Jalan hidup tak bisa diduga. Ratri berkenalan dengan pria Inggris, Chris Pearman, yang kemudian menjadi suaminya. Pada 2016, mereka pergi ke London. Nah, di negeri inilah Ratri menjalani tes menyeluruh. Berbeda dengan yang dihadapi Ratri di Indonesia, dokter di London itu begitu sabar dan telaten menjelaskan segala jenis pil dan efeknya bagi tubuh. “Gratis pula. Karena saya kan bayar pajak, melalui visa. Jadi saya diperlakukan seperti warga negara Inggris.” 

Berkat bantuan dokter London itu, Ratri  menemukan formula yang pas. “Badan rasanya enak. Nggak ada efek sama sekali.” 

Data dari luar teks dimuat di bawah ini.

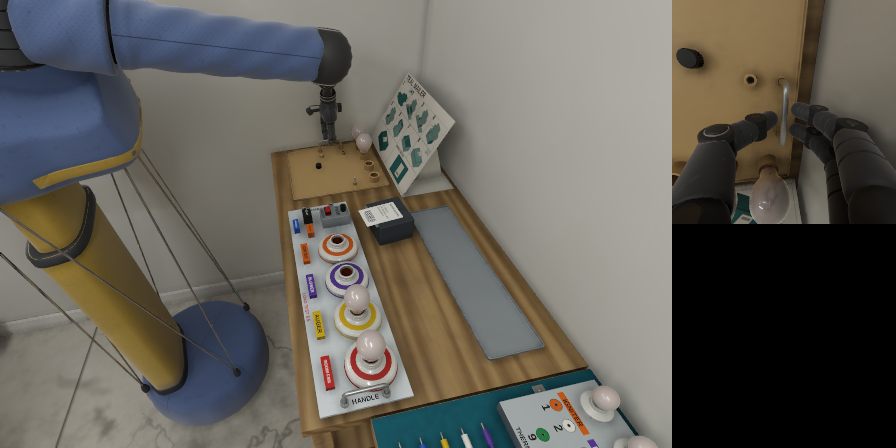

Ratri sangat disiplin menjaga kesehatan, termasuk disiplin minum obat ARV. “Cuma sekali telat minum obat, itu pun gara-gara diculik enak sama temen-temen. Nggak nyangka main sampe malam.” Buat ODHA, menurut Ratri, tantangan paling sulit adalah menjaga disiplin minum obat ini. “Kalo soal menghadapi diskriminasi dan stigma, teman-teman udah pada jago. Tapi, menghadapi disiplin diri sendiri, minum ARV nggak boleh telat, nah…itu tantangan paling sulit.”

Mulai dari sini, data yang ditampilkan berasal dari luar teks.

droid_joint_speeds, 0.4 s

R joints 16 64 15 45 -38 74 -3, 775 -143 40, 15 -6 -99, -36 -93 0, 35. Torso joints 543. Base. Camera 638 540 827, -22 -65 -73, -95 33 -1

Sampai kini, Ratri masih jadi konselor. Ada sepuluh ODHA yang dia dampingi. Ratri juga tak segan berbagi kiat menjaga kesehatan, kiat disiplin minum obat, di media sosial. “Banyak yg terus japri, curhat.”

Bagaimana dengan depresi? Sudahkah berlalu?

Bagi Ratri, duka, kesedihan, dan kesepian adalah teman abadi. “Kita tak pernah bisa menghilangkan tiga hal dalam hidup: misery, loneliness and pain (MLP).” Sebagai pengingat, juga penguat jiwa, Ratri menato huruf MLP itu di pergelangan tangan kanannya, tepat di lokasi dulu dia sering menorehkan silet sampai nadinya berdarah.

Tato itu bergambar infinity dengan tulisan MLP, yang berarti duka, kesepian, kesakitan adalah teman kita yang abadi. Kapan pun MLP akan siap muncul. “Kalau saya sedih, saya pandangi tato infinity MLP ini, langsung saya seperti mendapat energi kembali.”

Ratri sadar, menjadi konselor berarti siap menjadi “tempat sampah” bagi beragam persoalan orang lain. Jadi, penting baginya untuk merawat hati dan kewarasan. Caranya, sesekali dia menjadi model fashion Sri Kendes, untuk membantu sesama aktivis melawan diskriminasi LGBT.

Ratri juga rajin menari salsa tiap akhir pekan. “Tiga-empat jam menari salsa itu bikin kita happy. Nggak mikir persoalan apa pun. Life is good.” Mimpi yang belum tercapai?

Ada dua hal. Pertama, Ratri ingin bikin acara televisi yang ngejelasin a sampai z apa itu HIV/AIDS. Supaya masyarakat lebih kenal dan paham, tidak menganggap HIV serem dan mendiskriminasi orangnya. “Mimpi kedua, saya ingin ada rumah singgah tempat orang-orang ODHA, korban KDRT, atau siapa pun yang membutuhkan, punya tempat berlindung.”